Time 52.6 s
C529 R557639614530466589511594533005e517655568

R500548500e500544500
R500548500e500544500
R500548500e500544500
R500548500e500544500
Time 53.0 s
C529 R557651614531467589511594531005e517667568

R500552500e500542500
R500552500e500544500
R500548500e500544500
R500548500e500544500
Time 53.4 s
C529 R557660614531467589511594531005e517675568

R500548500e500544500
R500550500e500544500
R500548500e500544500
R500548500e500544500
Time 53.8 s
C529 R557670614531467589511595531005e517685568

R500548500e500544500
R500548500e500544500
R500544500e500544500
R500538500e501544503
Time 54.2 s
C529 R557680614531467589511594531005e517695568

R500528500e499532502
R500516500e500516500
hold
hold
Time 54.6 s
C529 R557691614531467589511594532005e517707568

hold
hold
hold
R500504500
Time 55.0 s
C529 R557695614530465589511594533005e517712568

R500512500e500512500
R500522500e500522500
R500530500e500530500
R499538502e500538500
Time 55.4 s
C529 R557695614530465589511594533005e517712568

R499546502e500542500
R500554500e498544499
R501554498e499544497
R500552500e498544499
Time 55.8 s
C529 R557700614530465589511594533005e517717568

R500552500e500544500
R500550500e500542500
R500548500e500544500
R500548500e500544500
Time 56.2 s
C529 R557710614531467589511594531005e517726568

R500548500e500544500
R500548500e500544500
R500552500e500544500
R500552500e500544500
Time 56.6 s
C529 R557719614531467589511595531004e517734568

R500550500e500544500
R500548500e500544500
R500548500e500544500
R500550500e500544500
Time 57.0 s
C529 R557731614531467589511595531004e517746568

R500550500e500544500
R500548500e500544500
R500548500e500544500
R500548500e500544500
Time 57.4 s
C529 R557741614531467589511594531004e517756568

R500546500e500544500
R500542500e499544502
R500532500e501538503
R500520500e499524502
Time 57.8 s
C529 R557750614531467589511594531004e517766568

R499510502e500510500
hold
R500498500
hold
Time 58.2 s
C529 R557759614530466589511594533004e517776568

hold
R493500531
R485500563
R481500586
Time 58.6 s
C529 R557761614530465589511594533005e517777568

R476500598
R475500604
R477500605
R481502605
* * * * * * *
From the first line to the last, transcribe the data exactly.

Time 52.6 s
C529 R557639614530466589511594533005e517655568

R500548500e500544500
R500548500e500544500
R500548500e500544500
R500548500e500544500
Time 53.0 s
C529 R557651614531467589511594531005e517667568

R500552500e500542500
R500552500e500544500
R500548500e500544500
R500548500e500544500
Time 53.4 s
C529 R557660614531467589511594531005e517675568

R500548500e500544500
R500550500e500544500
R500548500e500544500
R500548500e500544500
Time 53.8 s
C529 R557670614531467589511595531005e517685568

R500548500e500544500
R500548500e500544500
R500544500e500544500
R500538500e501544503
Time 54.2 s
C529 R557680614531467589511594531005e517695568

R500528500e499532502
R500516500e500516500
hold
hold
Time 54.6 s
C529 R557691614531467589511594532005e517707568

hold
hold
hold
R500504500
Time 55.0 s
C529 R557695614530465589511594533005e517712568

R500512500e500512500
R500522500e500522500
R500530500e500530500
R499538502e500538500
Time 55.4 s
C529 R557695614530465589511594533005e517712568

R499546502e500542500
R500554500e498544499
R501554498e499544497
R500552500e498544499
Time 55.8 s
C529 R557700614530465589511594533005e517717568

R500552500e500544500
R500550500e500542500
R500548500e500544500
R500548500e500544500
Time 56.2 s
C529 R557710614531467589511594531005e517726568

R500548500e500544500
R500548500e500544500
R500552500e500544500
R500552500e500544500
Time 56.6 s
C529 R557719614531467589511595531004e517734568

R500550500e500544500
R500548500e500544500
R500548500e500544500
R500550500e500544500
Time 57.0 s
C529 R557731614531467589511595531004e517746568

R500550500e500544500
R500548500e500544500
R500548500e500544500
R500548500e500544500
Time 57.4 s
C529 R557741614531467589511594531004e517756568

R500546500e500544500
R500542500e499544502
R500532500e501538503
R500520500e499524502
Time 57.8 s
C529 R557750614531467589511594531004e517766568

R499510502e500510500
hold
R500498500
hold
Time 58.2 s
C529 R557759614530466589511594533004e517776568

hold
R493500531
R485500563
R481500586
Time 58.6 s
C529 R557761614530465589511594533005e517777568

R476500598
R475500604
R477500605
R481502605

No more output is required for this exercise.